Como é de se esperar, a aprovação de Maria José for recebida com polêmicas. “Podem as mulheres ocupar cargos públicos?”, questionou o jornal A Noite na edição de 31 de agosto de 1918. Até Lima Barreto considerou a decisão do então ministro Nilo Peçanha (1867-1924) como “ideia de botequim”. “Sua Excelência, eu lhe rogo, procure arranjar para as meninas bons maridos, honestos e trabalhadores”, escreveu o autor em artigo publicado no jornal ABC do dia 5 de outubro de 1918.
Ao ser tão criticada, Maria José até consultou o jurista Ruy Barbosa (1849-1923) sobre se poderia concorrer a cargo público. “Melhor seria, certamente, para seu prestígio que continuasse à direção do lar, tais são os desenganos da vida pública, mas não há como recusar sua aspiração”, despachou o chanceler Nilo Peçanha.
“Quando começou a trabalhar no Itamaraty, em 1º de outubro de 1918, o ministério teve que adaptar, às pressas, espaço para uso como banheiro feminino, pois somente existiam na repartição sanitários masculinos”, explica o ministro Guilherme José Roeder Friaça, cônsul-geral adjunto em Madri, no livro Mulheres Diplomatas no Itamaraty (1918-2011) – Uma análise de trajetórias, vitórias e desafios (2018).
Irene Vida Gala – Reprodução
Por mais que um século tenha se passado desde a aprovação de Maria José, a diplomacia brasileira não presenciou grandes mudanças. De acordo com o Anuário do Instituto Rio Branco (2020), de 1953 a 2019, 2.235 candidatos foram aprovados no Concurso de Admissão à Carreira de Diplomata (CACD). Desses, apenas 454 (20,3%) eram mulheres.

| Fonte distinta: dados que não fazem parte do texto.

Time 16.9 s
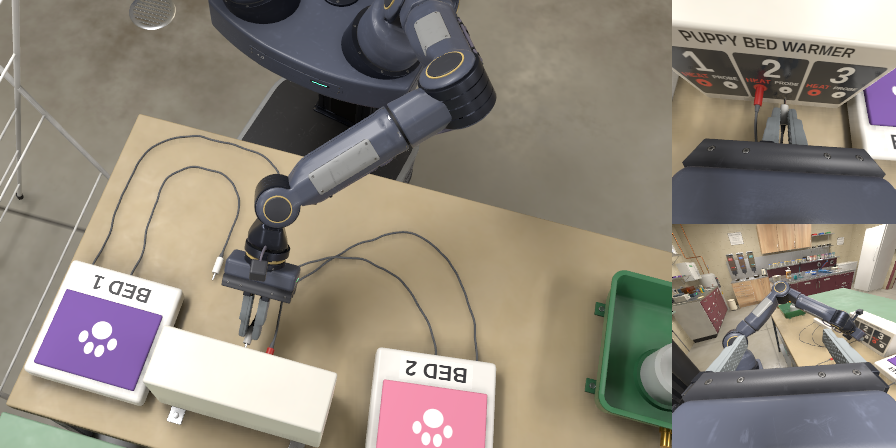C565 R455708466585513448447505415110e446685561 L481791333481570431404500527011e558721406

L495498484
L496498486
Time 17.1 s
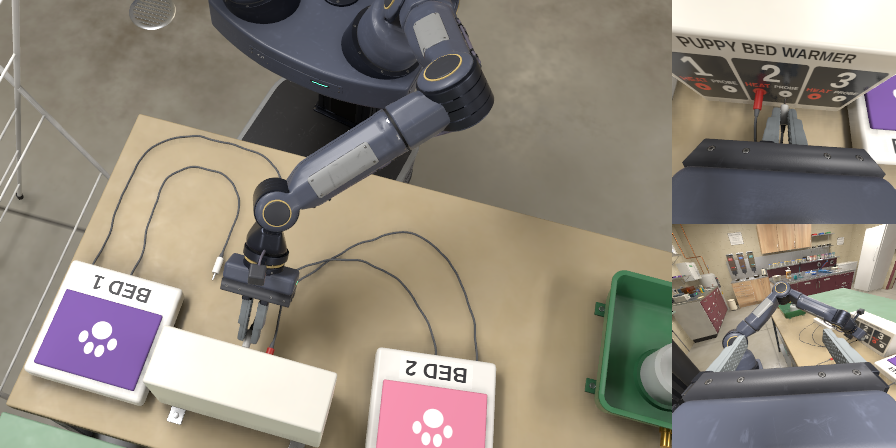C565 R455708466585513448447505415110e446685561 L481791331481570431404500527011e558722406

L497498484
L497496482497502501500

“Há variáveis que ajudam a explicar essa predominância masculina. A primeira delas é estrutural. No mundo do trabalho, os homens são a maioria nos espaços de decisão, privilégio e salário”, afirma Karla Gobo, doutora em Sociologia pela Unicamp e autora do artigo Da Exclusão à Inclusão Consentida: Negros e Mulheres na Diplomacia Brasileira (2018). “Enquanto os homens seriam o polo racional, objetivo e afeito à vida pública, as mulheres seriam emotivas, menos objetivas e voltadas aos cuidados da vida privada”.
Assim sendo, no ano de 2018, por conta do centenário da posse de Maria José, o Itamaraty lançou a campanha #maismulheresdiplomatas. Dos 3 mil servidores da pasta, aproximadamente, apenas 37% são mulheres.
Para fins de comparação, de acordo com o Centro Brasileiro de Relações Internacionais (CEBRI), o percentual de embaixadores em outras nações é: Suécia (49%), Filipinas (41%), Austrália (40%), EUA (36%) e Irlanda (35%). Entre os sul-americanos, o melhor índice pertence à Colômbia (28%).
“Não havia nenhuma convicção institucional por trás dessa campanha”, afirma a embaixadora Irene Vida Gala. “Nenhum homem do Itamaraty usou seu lugar de poder para assumir, em alto e bom som, uma posição em defesa do ingresso de mais mulheres na carreira. Foi um blefe para reduzir a pressão. Ou, em linguajar diplomático, para inglês ver. Tudo se resume a uma palavra: querer. É preciso querer ampliar a representatividade. E, até que se prove em contrário, esse desejo não existe”.